Abstract

In sigmoid volvulus (SV), the sigmoid colon wraps around itself and its mesentery. Sigmoid volvulus accounts for 2% to 50% of all colonic obstructions and has an interesting geographic dispersion. SV generally affects adults, and it is more common in males. The etiology of sigmoid volvulus is multifactorial and controversial; the main symptoms are abdominal pain, distention, and constipation, while the main signs are abdominal distention and tenderness.
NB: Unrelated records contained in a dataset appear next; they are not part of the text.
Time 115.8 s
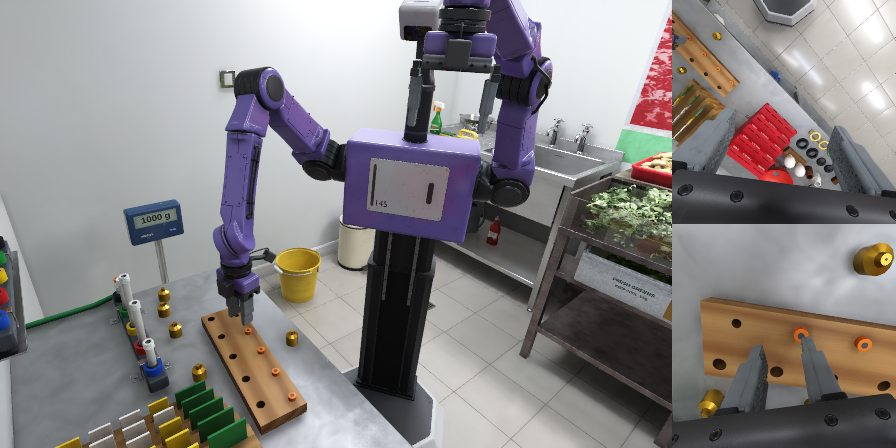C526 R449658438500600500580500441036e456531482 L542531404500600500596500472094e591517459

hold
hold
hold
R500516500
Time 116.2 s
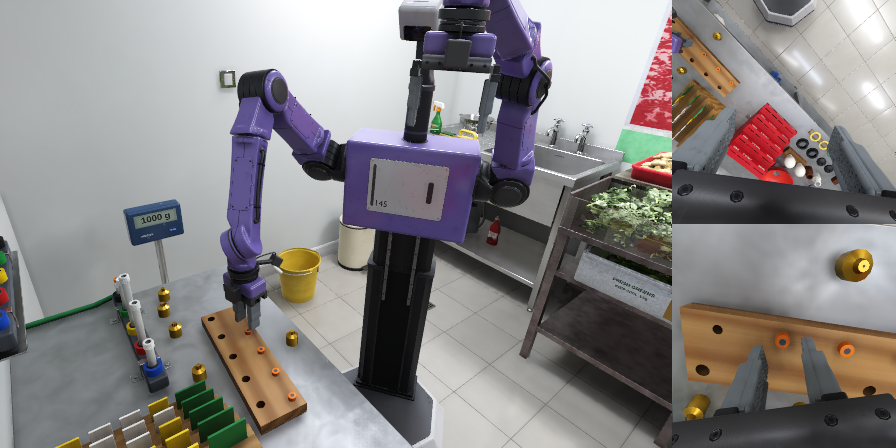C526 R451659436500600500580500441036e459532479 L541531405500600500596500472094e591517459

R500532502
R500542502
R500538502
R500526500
Routine laboratory findings are not pathognomonic: Plain abdominal X-ray radiographs show a dilated sigmoid colon and multiple small or large intestinal air-fluid levels, and abdominal CT and MRI demonstrate a whirled sigmoid mesentery. Flexible endoscopy shows a spiral sphincter-like twist of the mucosa. The diagnosis of sigmoid volvulus is established by clinical, radiological, endoscopic, and sometimes operative findings. Although flexible endoscopic detorsion is advocated as the primary treatment choice, emergency surgery is required for patients who present with peritonitis, bowel gangrene, or perforation or for patients whose non-operative treatment is unsuccessful. Although emergency surgery includes various non-definative or definitive procedures, resection with primary anastomosis is the most commonly recommended procedure. After a successful nonoperative detorsion, elective sigmoid resection and anastomosis is recommended. The overall mortality is 10% to 50%, while the overall morbidity is 6% to 24%.